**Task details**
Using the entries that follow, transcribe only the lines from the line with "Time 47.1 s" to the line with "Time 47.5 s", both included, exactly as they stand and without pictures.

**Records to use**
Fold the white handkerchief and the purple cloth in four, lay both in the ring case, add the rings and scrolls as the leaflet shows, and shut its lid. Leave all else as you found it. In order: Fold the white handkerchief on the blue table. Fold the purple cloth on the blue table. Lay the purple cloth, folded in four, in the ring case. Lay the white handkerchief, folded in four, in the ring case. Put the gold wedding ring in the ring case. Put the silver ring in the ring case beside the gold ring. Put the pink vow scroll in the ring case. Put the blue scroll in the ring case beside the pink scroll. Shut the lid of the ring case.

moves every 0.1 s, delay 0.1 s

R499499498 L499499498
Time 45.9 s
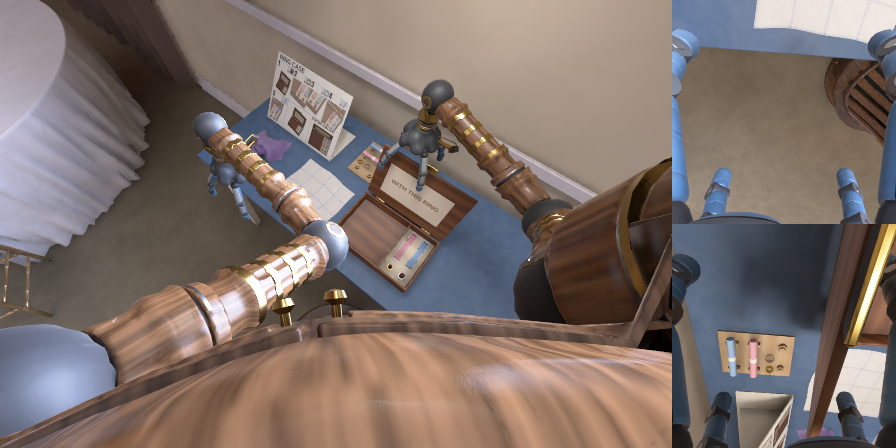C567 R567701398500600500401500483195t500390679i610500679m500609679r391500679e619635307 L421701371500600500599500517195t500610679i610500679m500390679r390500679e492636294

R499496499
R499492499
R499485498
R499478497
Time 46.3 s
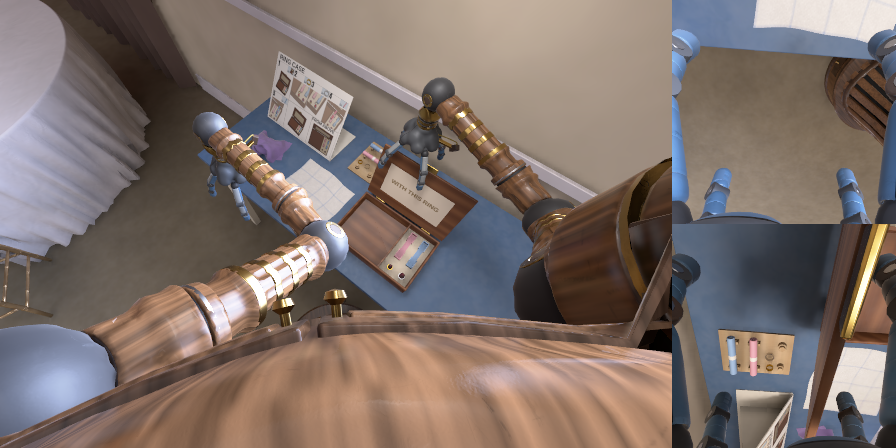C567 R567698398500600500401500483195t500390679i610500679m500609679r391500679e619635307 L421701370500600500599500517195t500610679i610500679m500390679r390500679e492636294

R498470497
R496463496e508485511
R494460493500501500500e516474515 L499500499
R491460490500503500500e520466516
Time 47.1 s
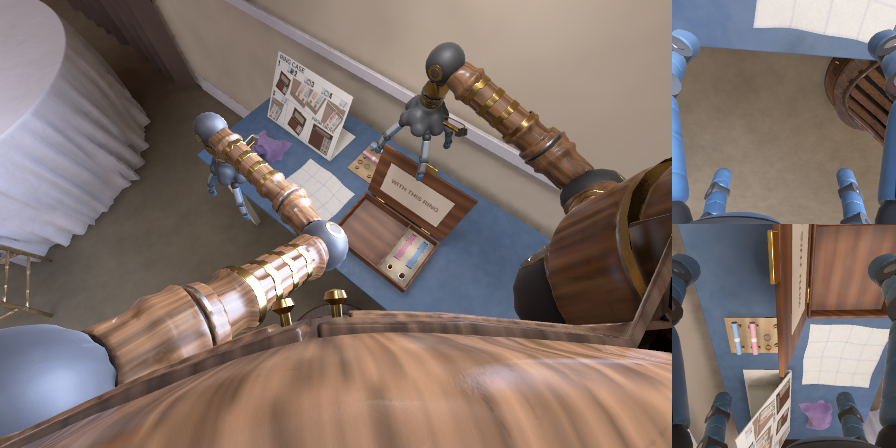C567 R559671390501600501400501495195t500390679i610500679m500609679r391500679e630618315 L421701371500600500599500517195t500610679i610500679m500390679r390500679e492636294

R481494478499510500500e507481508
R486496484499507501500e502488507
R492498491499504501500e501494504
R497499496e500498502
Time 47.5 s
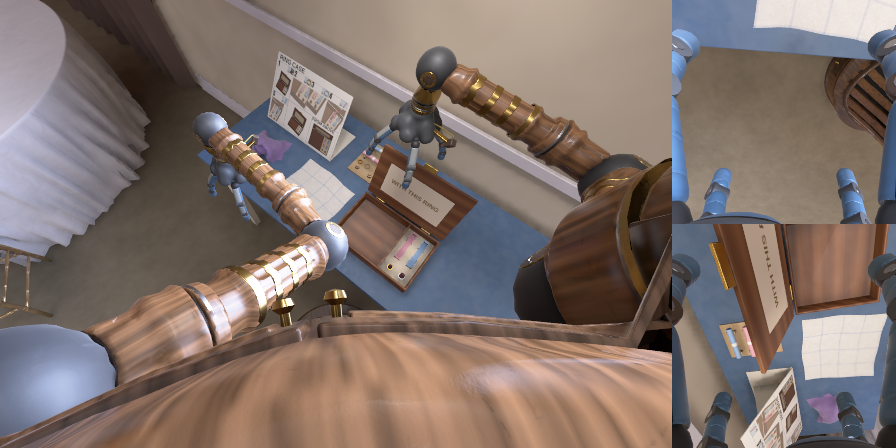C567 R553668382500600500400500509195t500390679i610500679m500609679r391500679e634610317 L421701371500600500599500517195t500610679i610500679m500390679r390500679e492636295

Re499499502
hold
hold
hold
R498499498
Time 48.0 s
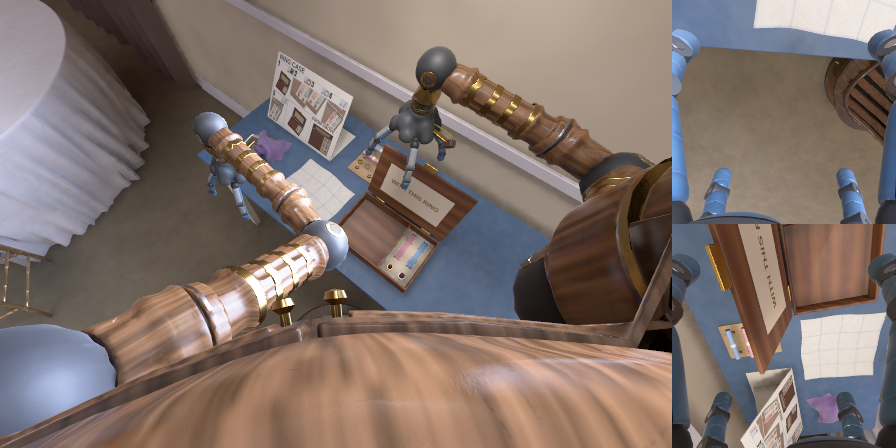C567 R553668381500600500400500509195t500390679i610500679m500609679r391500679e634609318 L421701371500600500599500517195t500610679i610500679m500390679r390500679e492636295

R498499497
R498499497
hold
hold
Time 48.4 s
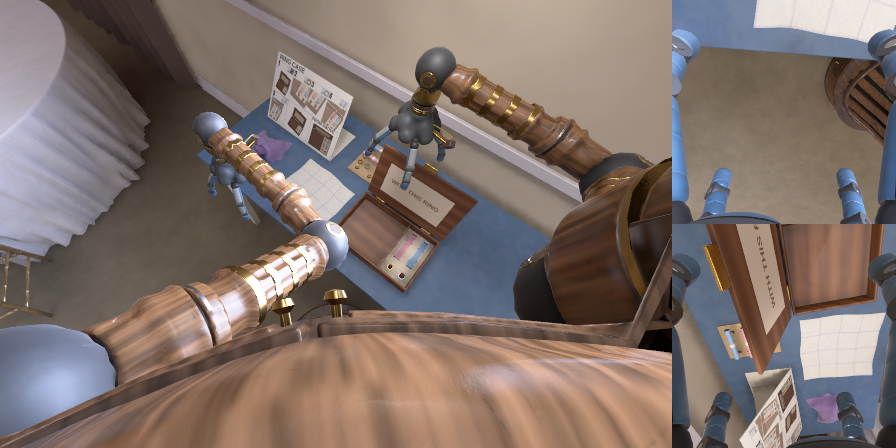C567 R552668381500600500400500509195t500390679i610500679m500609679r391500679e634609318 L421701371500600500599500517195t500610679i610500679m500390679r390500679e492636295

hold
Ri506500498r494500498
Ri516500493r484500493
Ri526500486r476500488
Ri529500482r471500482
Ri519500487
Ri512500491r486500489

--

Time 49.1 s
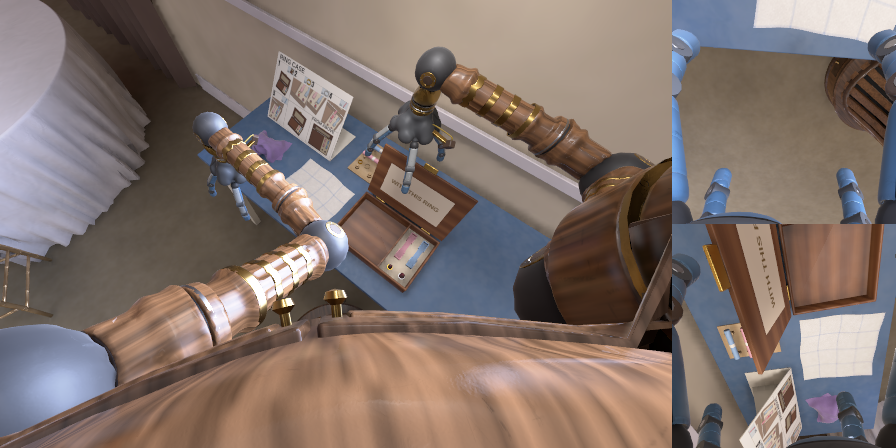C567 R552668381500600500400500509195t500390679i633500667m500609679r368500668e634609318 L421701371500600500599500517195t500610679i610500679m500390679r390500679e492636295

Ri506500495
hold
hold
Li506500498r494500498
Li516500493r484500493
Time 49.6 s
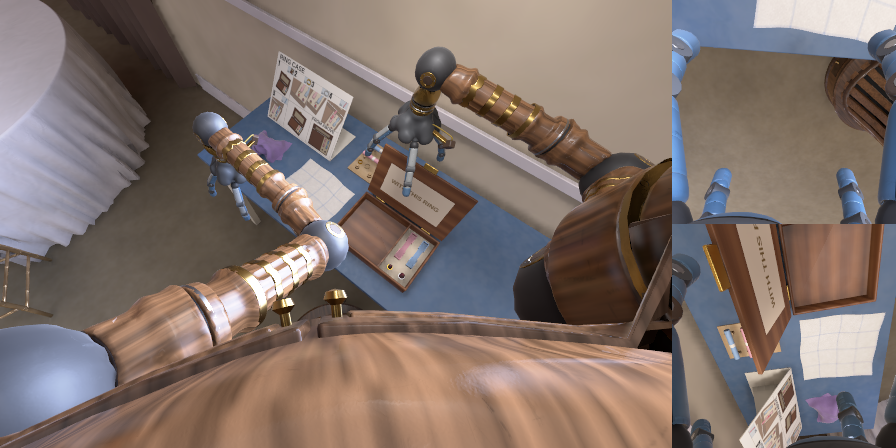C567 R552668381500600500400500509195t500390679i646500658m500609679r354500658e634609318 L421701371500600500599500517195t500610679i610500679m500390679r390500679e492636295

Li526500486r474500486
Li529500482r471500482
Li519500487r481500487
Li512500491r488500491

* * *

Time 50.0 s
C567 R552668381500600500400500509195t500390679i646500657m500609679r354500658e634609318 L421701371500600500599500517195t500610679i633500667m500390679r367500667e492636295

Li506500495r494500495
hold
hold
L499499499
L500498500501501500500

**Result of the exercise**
Time 47.1 s
C567 R559671390501600501400501495195t500390679i610500679m500609679r391500679e630618315 L421701371500600500599500517195t500610679i610500679m500390679r390500679e492636294

R481494478499510500500e507481508
R486496484499507501500e502488507
R492498491499504501500e501494504
R497499496e500498502
Time 47.5 s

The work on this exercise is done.